Propagande homosexuelle
"Aujourd'hui, la communication sur le sujet n'est possible que par Internet car les médias nationaux n'en parlent pas ou de façon erronée et le sujet est tabou pour les politiciens", estime Elena du fonds Centre-Sida. Installé dans les locaux d'un incubateur d'entreprise de l'est de Moscou, ce centre totalement indépendant de l'État accueille, conseille et apporte un soutien psychologique aux moscovites touchés par le VIH. Sur la porte, rien n'indique l'objet du lieu, "nous nous devons d'être discrets, nous sommes seulement tolérés ici", prévient la bénévole du fonds.
Car depuis quelques années, une loi instaurée par un député ouvertement homophobe de Saint-Pétersbourg, Vitaly Milonov, permet d'accuser de "propagande homosexuelle" toute publication liée aux LGBT. "Nous avons apposé un logo qui indique que notre site est interdit aux moins de 18 ans pour ne pas être accusés de faire de la propagande homosexuelle auprès des mineurs mais nous pesons toutes nos publications. Certains souhaiteraient voir notre fonds disparaître", estime-t-elle.
Côté gouvernemental, le site Internet de l'État est fourni de photos de célébrités russes posant avec un panneau "non au sida". D'autres pages sont agrémentées de conseils, "le site est bien fait mais tout est strictement médical, nous sommes les seuls à apporter de l'aide".
L'Église et l'État
Le Sida demeure un tabou dans la société russe d'aujourd'hui. Les politiciens et religieux empêchent tous changements de perception de l'épidémie. Des hommes politiques russes ont à plusieurs reprises accusé les Etats-Unis d'inventer la présence de cette épidémie sur le territoire russe ou encore interdit de parler contraception à l'école.

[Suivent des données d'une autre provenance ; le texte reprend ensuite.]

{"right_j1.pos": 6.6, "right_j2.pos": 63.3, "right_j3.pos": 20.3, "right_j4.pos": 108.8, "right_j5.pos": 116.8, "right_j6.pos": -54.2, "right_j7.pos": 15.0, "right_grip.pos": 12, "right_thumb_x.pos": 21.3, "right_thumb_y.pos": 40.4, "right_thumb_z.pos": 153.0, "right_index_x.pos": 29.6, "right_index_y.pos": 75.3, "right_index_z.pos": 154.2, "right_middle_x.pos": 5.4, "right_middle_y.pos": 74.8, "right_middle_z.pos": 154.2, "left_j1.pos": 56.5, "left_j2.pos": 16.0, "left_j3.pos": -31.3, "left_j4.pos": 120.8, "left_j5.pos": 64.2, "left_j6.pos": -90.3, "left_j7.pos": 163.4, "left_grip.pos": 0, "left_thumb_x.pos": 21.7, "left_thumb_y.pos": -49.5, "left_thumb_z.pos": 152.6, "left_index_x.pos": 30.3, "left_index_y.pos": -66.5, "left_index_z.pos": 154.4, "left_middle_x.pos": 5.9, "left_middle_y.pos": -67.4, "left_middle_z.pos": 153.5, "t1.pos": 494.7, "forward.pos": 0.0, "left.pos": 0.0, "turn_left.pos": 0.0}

"Je suis croyant et il faut savoir que la position officielle de l'église orthodoxe russe va dans notre sens, elle considère que dieu aime tout le monde, que l'on soit contaminé ou non", explique l'activiste de Saint-Pétersbourg. "Mais dans les faits, l'Eglise permet certaines déclarations publiques de prêtres qui nient la présence du virus ou qui appellent à ne pas utiliser de contraception. La société russe est de plus en plus conservatrice; la conception des cours d'éducation sexuelle à l'école est souvent influencée par la religion. Quant à la politique, le problème concerne l'ensemble du système de santé russe, le budget de l'armée représente une partie gigantesque du budget national, la santé et le social semblent bien loin d'être une priorité pour nos élus", regrette Boris.